At the dispositional hearing, a case assistant who supervised visitation testified that the mother's time with the children remained "chaotic" because she struggled to manage them and appeared impaired during several visits, exhibiting erratic movements, foul language and combative behavior. This witness further testified that the mother stated she was "tired" of hearing about one of the children's developmental needs from petitioner's staff. The various foster parents testified that the children were bonded to their respective foster families and were thriving emotionally, behaviorally and developmentally. The foster parents ensured that the siblings maintained regular relationships and contact with one another. The children were receiving therapeutic services, including counseling, speech therapy, occupational therapy and physical therapy. Several of the children experienced emotional distress after visits and phone contact with the mother. One foster parent testified that a child returned from visitation "dazed," while another explained that a child became increasingly agitated by the mother's telephone calls and visitation. Some of the children opposed visitation with the mother altogether. The foster parents further described the children's improved emotional regulation, speech, behavior and overall health following removal.
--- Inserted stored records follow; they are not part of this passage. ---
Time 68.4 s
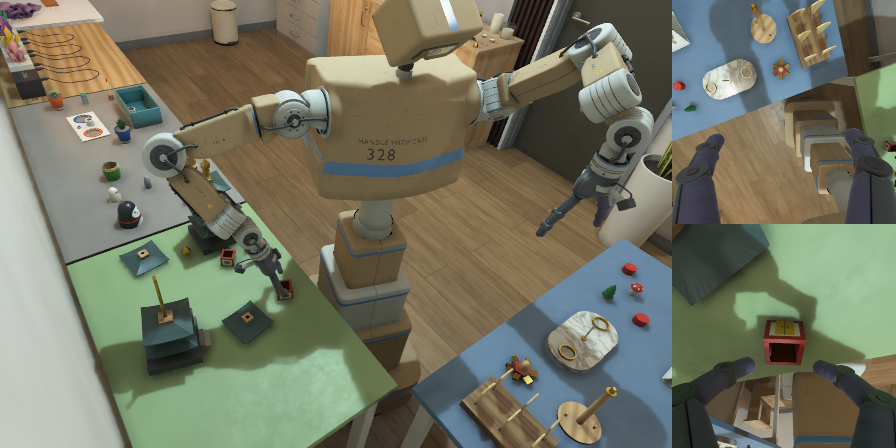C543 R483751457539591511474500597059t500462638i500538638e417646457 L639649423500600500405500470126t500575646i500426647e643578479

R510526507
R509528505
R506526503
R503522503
To her credit, the mother completed some substance abuse treatment and counseling services. However, her records reflect that she stopped attending treatment after January 2023 and that her progress was unsatisfactory. The mother acknowledged that she resisted her mental health medications and sometimes forgot to take them. Finally, she failed to attend the final service plan meeting about the children's status and permanency planning.
Considering the record in its entirety, including the length of time the children have been in foster care and the mother's failure to remedy her substance abuse or meaningfully address her mental health, "we conclude that Family Court's determination that the best interests of the child[ren] would be served by termination of the mother's parental rights, rather than a suspended judgment, is supported by a sound and substantial basis in the record" (Matter of Gionni LL. [Beatriz LL.], 248 AD3d at 1635; see Matter of Gabriel J. [Christina I.], 232 AD3d at 1097; Matter of Carmela D. [Shameeka G.], 232 AD3d 1126, 1131 [3d Dept 2024], lvs denied[*6]43 NY3d 903 [2025], 43 NY3d 903 [2025]).
We have examined the mother's remaining contentions and have found them to be unavailing.
Garry, P.J., Fisher, Mackey and Ryba, JJ., concur.
ORDERED that the order is affirmed, without costs.